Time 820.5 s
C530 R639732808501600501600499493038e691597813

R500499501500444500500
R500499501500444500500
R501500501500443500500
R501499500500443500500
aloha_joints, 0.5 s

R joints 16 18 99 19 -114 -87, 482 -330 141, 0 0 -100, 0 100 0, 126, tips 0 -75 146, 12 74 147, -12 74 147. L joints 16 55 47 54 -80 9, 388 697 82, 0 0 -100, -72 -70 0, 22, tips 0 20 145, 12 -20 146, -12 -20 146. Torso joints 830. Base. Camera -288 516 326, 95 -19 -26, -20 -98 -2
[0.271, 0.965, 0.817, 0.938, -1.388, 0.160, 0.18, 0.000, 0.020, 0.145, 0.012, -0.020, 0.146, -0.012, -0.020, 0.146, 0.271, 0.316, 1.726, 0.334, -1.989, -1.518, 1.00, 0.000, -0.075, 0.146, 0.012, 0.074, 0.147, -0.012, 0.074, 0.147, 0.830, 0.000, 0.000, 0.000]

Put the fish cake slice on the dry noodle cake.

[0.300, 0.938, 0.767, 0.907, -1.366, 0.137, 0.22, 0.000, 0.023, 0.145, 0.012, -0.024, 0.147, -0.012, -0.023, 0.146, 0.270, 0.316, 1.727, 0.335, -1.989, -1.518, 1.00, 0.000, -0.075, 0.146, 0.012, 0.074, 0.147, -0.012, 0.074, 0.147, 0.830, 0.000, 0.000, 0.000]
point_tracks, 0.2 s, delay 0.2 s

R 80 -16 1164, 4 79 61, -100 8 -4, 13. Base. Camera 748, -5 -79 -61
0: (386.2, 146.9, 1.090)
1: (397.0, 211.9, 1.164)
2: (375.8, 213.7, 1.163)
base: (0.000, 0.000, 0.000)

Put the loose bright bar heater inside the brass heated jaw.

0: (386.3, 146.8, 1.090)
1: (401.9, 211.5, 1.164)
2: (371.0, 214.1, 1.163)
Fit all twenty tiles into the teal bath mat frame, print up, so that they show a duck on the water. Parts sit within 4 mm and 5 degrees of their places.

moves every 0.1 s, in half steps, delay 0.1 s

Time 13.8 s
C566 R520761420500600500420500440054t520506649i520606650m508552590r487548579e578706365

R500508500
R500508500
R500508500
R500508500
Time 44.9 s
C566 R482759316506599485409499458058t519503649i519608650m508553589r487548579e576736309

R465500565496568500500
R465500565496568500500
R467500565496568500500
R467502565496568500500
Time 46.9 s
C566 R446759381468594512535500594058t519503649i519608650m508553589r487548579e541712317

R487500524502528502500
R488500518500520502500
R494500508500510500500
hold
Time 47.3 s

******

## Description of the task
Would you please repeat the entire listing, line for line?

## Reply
Time 820.5 s
C530 R639732808501600501600499493038e691597813

R500499501500444500500
R500499501500444500500
R501500501500443500500
R501499500500443500500
aloha_joints, 0.5 s

R joints 16 18 99 19 -114 -87, 482 -330 141, 0 0 -100, 0 100 0, 126, tips 0 -75 146, 12 74 147, -12 74 147. L joints 16 55 47 54 -80 9, 388 697 82, 0 0 -100, -72 -70 0, 22, tips 0 20 145, 12 -20 146, -12 -20 146. Torso joints 830. Base. Camera -288 516 326, 95 -19 -26, -20 -98 -2
[0.271, 0.965, 0.817, 0.938, -1.388, 0.160, 0.18, 0.000, 0.020, 0.145, 0.012, -0.020, 0.146, -0.012, -0.020, 0.146, 0.271, 0.316, 1.726, 0.334, -1.989, -1.518, 1.00, 0.000, -0.075, 0.146, 0.012, 0.074, 0.147, -0.012, 0.074, 0.147, 0.830, 0.000, 0.000, 0.000]

Put the fish cake slice on the dry noodle cake.

[0.300, 0.938, 0.767, 0.907, -1.366, 0.137, 0.22, 0.000, 0.023, 0.145, 0.012, -0.024, 0.147, -0.012, -0.023, 0.146, 0.270, 0.316, 1.727, 0.335, -1.989, -1.518, 1.00, 0.000, -0.075, 0.146, 0.012, 0.074, 0.147, -0.012, 0.074, 0.147, 0.830, 0.000, 0.000, 0.000]
point_tracks, 0.2 s, delay 0.2 s

R 80 -16 1164, 4 79 61, -100 8 -4, 13. Base. Camera 748, -5 -79 -61
0: (386.2, 146.9, 1.090)
1: (397.0, 211.9, 1.164)
2: (375.8, 213.7, 1.163)
base: (0.000, 0.000, 0.000)

Put the loose bright bar heater inside the brass heated jaw.

0: (386.3, 146.8, 1.090)
1: (401.9, 211.5, 1.164)
2: (371.0, 214.1, 1.163)
Fit all twenty tiles into the teal bath mat frame, print up, so that they show a duck on the water. Parts sit within 4 mm and 5 degrees of their places.

moves every 0.1 s, in half steps, delay 0.1 s

Time 13.8 s
C566 R520761420500600500420500440054t520506649i520606650m508552590r487548579e578706365

R500508500
R500508500
R500508500
R500508500
Time 44.9 s
C566 R482759316506599485409499458058t519503649i519608650m508553589r487548579e576736309

R465500565496568500500
R465500565496568500500
R467500565496568500500
R467502565496568500500
Time 46.9 s
C566 R446759381468594512535500594058t519503649i519608650m508553589r487548579e541712317

R487500524502528502500
R488500518500520502500
R494500508500510500500
hold
Time 47.3 s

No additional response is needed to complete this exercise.